MLST grouped all MDR and ESBL producing (AMR profile 1–24) Salmonella Isangi (48/49, 98%) isolates into one known sequence type, ST335 which was most prevalent. High prevalence of ST335 among South African Salmonella Isangi genomes has previously been reported [14]. One non-ESBL producing mono-drug resistant isolate belonging to AMR profile 25 was assigned under ST216 by MLST. The genetic relatedness and cluster analysis of these isolates was investigated using cgMLST, with results depicted in a minimum spanning tree (Fig. 1). Isolates associated with Cluster A (n = 8), B (n = 5), C (n = 3), D (n = 3) and E (n = 4) were related within five allele differences. The five-allele difference threshold is within the recommended threshold for genetically related S. enterica serovars and is indicative of a high probability of epidemiological relatedness [15]. Isolates linked to cluster A had a similar AMR profile (depicted under AMR profile 4–7) and were from the Gauteng (n = 5), Eastern Cape (n = 2) and KwaZulu-Natal (n = 1) Province. Isolates linked to Cluster B (n = 5) and C (n = 3) had AMR profile 1 and were from the Gauteng Province only. Cluster D isolates (n = 3) had an AMR profile of 1 and 2 and were from Mpumalanga Province.

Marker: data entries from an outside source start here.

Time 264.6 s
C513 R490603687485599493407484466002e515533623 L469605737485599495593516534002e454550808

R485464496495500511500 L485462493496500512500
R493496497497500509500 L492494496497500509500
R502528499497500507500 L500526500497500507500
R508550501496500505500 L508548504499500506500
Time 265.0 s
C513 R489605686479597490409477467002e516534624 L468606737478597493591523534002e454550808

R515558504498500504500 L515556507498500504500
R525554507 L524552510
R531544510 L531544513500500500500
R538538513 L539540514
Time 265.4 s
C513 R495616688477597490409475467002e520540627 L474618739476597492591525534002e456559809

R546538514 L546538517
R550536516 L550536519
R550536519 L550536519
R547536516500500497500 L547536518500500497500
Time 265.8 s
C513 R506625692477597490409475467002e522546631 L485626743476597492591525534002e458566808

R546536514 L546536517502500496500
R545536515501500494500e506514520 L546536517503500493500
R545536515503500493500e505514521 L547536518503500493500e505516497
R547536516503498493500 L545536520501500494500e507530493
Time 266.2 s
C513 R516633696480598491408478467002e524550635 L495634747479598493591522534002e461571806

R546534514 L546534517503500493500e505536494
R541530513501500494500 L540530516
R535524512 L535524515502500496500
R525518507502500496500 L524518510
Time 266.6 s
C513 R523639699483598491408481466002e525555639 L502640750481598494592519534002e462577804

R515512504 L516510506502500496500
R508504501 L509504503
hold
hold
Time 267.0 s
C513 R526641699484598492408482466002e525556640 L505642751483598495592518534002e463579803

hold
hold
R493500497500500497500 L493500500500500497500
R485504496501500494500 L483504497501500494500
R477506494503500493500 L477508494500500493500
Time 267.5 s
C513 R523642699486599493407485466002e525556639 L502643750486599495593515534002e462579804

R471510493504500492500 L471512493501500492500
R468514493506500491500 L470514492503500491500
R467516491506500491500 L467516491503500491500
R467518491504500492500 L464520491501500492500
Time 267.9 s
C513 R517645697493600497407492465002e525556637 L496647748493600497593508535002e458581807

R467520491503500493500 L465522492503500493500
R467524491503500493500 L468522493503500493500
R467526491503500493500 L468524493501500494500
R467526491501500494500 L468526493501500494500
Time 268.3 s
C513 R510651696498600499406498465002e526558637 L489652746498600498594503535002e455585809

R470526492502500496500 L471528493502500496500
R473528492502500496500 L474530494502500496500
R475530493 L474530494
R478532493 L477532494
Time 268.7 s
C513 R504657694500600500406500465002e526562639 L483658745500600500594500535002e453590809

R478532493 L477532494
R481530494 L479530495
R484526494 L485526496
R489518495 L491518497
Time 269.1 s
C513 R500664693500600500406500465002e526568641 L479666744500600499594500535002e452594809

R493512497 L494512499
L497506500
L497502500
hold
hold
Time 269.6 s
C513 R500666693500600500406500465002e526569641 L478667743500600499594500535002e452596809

Likewise isolates linked to cluster E (n = 4) showed AMR profile 1 and 3 and were from Gauteng (n = 2) and Mpumalanga (n = 2) Province.

Fig. 1
figure 1

Minimum spanning tree drawn using cgMLST data of Salmonella Isangi isolates from South Africa collected over the period 2020–2021. The tree was collapsed to five allele difference threshold. The circular nodes represent isolate(s) having the identical cgMLST profile; the larger the node, the more isolates are reflected. The number of values between adjacent nodes indicates the number of allele differences between nodes (isolates), nodes are colored by region (province)

Conclusion

The present study identified blaCTX-M-15 ESBL gene (n = 48/49, 98%) and AmpC (blaDHA-1 and blaNDM-1) producing strains. ESBLs producing Salmonella Isangi in SA have been detected since the early 2000s. The observed high prevalence of blaCTX-M-15, an ESBL associated gene in MDR Salmonella Isangi presents a need for continuous monitoring of this resistance threat in order to mitigate its public health impact. Detecting and determining the degree of ESBLs and AmpC is essential for effective treatment and for prevention and control of multidrug-resistant Salmonella serovars. This study therefore provides insight for further studies on antibacterial resistance mechanisms in Salmonella Isangi.